É verdade que a seleção de Berlim 2018 não foi lá nenhum primor, mas o longa de estreia de Marcelo Martinessi merece, em parte, a aclamação. É um filme humano, delicado, sobre uma mulher que redescobre a própria individualidade após os 60 anos.
Chela vive há décadas com a namorada Chiquita em uma mansão herdada. São da elite paraguaia, mas estão atoladas em dívidas: vendem móveis e prataria para poder comer. Ainda se gostam, mas o desejo sumiu; Chela se incomoda com a simples presença da parceira.
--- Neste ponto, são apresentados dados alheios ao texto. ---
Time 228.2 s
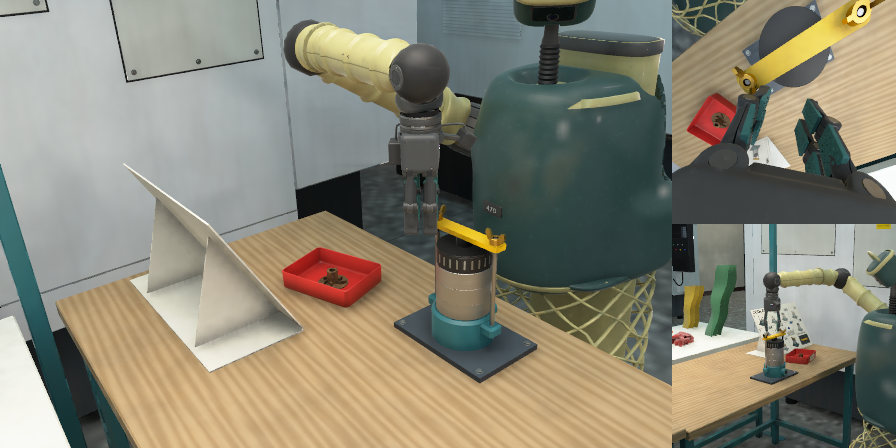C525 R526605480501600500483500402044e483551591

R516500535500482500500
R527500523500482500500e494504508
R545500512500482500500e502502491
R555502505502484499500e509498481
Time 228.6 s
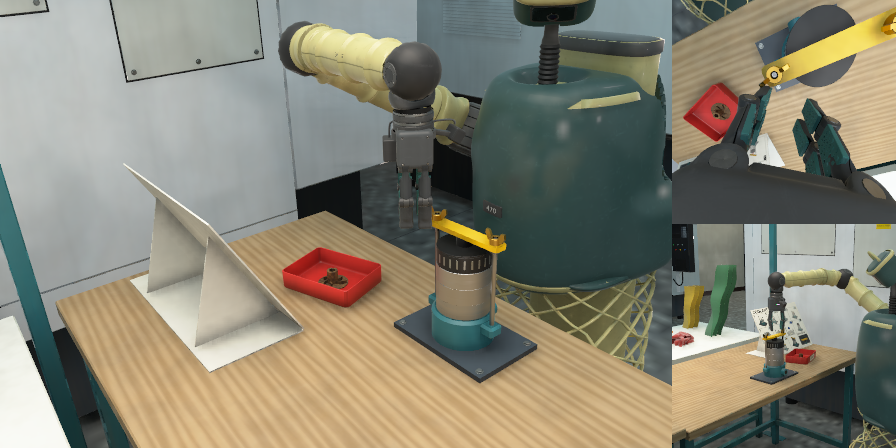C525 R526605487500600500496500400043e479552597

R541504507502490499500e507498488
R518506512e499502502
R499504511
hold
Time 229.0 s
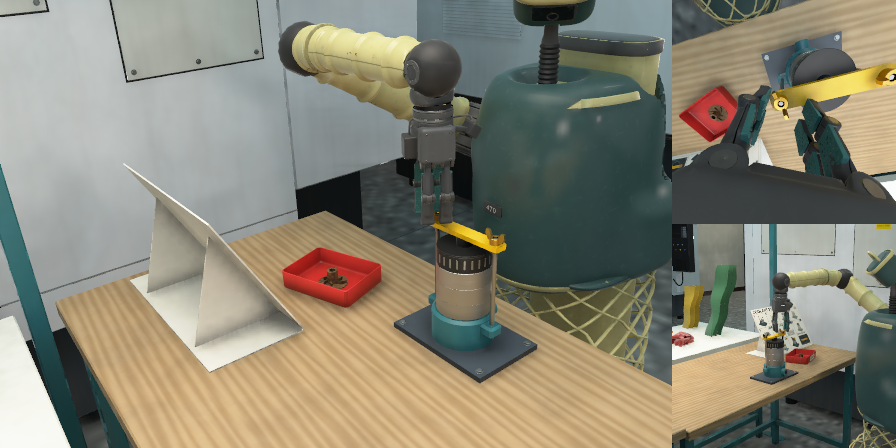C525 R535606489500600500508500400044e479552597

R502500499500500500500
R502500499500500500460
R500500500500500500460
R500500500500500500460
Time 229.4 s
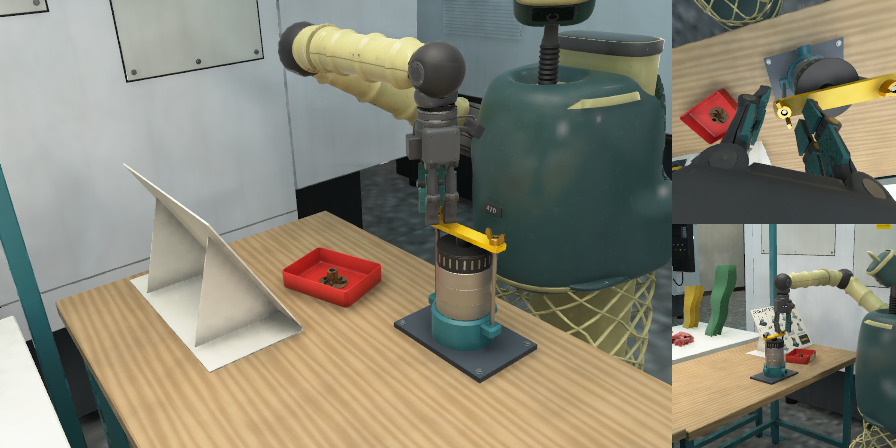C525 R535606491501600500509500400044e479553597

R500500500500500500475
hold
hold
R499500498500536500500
Quando esta vai presa por conta das dívidas, é ao mesmo tempo um choque e um alívio para a deprimida Chela, que vê ali uma chance de voltar a se empolgar com a vida.
O longa é introspectivo, e seu ritmo meio hipoglicêmico se adequa bem às intenções do diretor: falar de alguém que retorna a si mesma após anos de autonegligência. O filme mostra que uma adversidade pode tirar alguém do estado de hibernação.
Martinessi é um bom diretor, mas investe naquele intimismo naturalista já cansado, quase um cacoete de certo cinema atual. Nasceu no Paraguai, mas seu filme poderia ter sido feito por um diretor de qualquer outro país latino-americano, quiçá europeu. Ser uma coprodução de vários países não redime a ausência, ali, de um tratamento mais local: sente-se falta de uma visão mais marcadamente paraguaia.
Além disso, ao reiterar o aspecto existencialista, universal do tema, negligencia o que Chela tinha de mais específico —e promissor. Ela é idosa, lésbica, paraguaia; mas Martinessi só tangencia essas particularidades, em nome de seu projeto generalista. Um projeto legítimo? Sim, mas também frustrante.
Mas Ana Brun compensa as falhas. Em seu primeiro longa, ela tem uma performance invariavelmente contida, minimalista. Onde outras atrizes veriam a brecha para pavonear recursos expressivos, Brun opta pela economia. Por inexperiência ou de caso pensado, sua aposta é intrigantemente certeira.